University of Health Sciences Kartal Dr. Lutfi Kırdar City Hospital, Department of Hematology, İstanbul, Turkey.
University of Health Sciences Kartal Dr. Lutfi Kırdar City Hospital, Department of İnternal Medicine, İstanbul, Turkey.
Niger J Clin Pract. 2023 Jun;26(6):802-809. doi: 10.4103/njcp.njcp_755_22.
Tyrosine kinase inhibitors (TKIs) have dramatically improved chronic myeloid leukemia (CML) prognosis. However, TKIs are associated with dyslipidemia and impaired glucosehomeostasis. Triglyceride-to-high-density lipoprotein cholesterol ratio (TG/HDL-C) is proposed to be an indicator of insulin resistance and atherogenic index, but there is no research on TG/HDL-C alterations in patients receiving TKIs for CML. We aimed to evaluate relationships between TKI type/count, clinical characteristics, and laboratory results (particularly TG/HDL-C) in CML patients.
A total of 104 patients with chronic phase CML were enrolled in the study. All patients received initial imatinib therapy at 400 mg daily, the type or dose of TKI was then changed according to treatment response and clinical outcomes. Patients were compared with respect to TG/HDL-C categorization (>2.5 versus <2.5), number of TKIs used, and use of imatinib as the only TKI.

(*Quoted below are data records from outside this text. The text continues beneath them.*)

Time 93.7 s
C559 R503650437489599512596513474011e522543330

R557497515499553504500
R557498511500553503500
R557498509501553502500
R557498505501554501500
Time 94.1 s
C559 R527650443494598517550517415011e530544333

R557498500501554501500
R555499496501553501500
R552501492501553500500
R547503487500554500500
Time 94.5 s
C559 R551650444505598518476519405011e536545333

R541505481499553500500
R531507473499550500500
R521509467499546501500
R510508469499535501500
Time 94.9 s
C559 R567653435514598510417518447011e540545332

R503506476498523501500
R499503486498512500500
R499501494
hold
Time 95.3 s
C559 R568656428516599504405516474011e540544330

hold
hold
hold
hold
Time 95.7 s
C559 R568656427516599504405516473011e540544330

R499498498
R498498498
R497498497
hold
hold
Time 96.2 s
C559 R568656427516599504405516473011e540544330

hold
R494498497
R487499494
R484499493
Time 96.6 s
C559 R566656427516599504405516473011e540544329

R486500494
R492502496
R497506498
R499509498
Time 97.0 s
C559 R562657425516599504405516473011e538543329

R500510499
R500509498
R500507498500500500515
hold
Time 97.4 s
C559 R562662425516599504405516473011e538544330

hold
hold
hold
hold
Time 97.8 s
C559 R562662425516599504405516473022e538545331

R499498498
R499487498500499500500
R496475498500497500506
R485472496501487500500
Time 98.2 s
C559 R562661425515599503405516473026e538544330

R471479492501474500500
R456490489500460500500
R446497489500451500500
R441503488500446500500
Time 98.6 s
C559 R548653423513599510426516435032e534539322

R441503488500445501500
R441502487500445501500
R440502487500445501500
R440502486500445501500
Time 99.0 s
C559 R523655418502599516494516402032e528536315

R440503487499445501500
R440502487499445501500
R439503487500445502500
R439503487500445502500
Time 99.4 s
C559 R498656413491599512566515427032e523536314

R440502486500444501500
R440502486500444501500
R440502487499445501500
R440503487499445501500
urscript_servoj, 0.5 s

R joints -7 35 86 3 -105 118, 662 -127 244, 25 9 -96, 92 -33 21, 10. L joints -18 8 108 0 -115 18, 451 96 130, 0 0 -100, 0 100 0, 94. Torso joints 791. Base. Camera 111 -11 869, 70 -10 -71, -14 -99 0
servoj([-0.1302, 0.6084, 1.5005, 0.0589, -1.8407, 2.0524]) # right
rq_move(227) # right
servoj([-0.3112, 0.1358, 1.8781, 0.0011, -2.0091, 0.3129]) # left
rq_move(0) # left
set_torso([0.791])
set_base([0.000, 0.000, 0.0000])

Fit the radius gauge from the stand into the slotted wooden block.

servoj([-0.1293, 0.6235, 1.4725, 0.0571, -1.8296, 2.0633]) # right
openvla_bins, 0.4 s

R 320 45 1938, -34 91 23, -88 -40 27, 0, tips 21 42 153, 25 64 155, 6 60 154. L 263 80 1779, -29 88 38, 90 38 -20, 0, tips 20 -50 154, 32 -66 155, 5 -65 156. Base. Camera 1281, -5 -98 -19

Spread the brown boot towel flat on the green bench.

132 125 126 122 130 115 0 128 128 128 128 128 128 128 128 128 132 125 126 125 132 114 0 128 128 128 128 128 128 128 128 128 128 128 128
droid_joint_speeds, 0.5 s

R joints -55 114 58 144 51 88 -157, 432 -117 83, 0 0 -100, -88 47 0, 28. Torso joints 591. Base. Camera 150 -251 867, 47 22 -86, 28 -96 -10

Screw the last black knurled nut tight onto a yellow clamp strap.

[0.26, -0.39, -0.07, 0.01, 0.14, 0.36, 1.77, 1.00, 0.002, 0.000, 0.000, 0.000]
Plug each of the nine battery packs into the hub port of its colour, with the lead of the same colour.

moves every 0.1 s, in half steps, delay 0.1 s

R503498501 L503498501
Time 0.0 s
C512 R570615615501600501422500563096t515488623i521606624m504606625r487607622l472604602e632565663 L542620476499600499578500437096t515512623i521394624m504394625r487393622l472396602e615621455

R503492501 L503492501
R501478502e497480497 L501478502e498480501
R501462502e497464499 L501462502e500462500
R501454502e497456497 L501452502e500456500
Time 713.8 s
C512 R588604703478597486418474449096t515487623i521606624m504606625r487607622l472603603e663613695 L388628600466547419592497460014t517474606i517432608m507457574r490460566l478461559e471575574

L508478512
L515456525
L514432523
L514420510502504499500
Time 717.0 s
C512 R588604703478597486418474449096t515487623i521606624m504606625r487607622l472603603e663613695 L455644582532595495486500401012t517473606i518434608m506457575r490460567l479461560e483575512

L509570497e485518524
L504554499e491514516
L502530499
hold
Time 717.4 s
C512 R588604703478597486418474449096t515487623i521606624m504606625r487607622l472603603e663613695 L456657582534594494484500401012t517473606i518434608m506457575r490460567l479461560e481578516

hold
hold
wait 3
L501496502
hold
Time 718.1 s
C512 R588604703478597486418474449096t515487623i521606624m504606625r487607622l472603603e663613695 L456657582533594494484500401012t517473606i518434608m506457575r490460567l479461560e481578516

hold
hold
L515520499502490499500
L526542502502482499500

The median TG/HDL-C was 2.82 (1.03-17.33) and this ratio was higher than 2.5 in 59 (56.7%) patients. Patients with high TG/HDL-C had a significantly higher age than patients with low values (P < 0.001). Recipients of more than one TKI had higher EUTOS risk score and white blood cell (WBC) count (P < 0.05). Recipients of imatinib as the only TKI had higher age, low EOTUS risk score, low WBC, and low neutrophil count (all, P < 0.05).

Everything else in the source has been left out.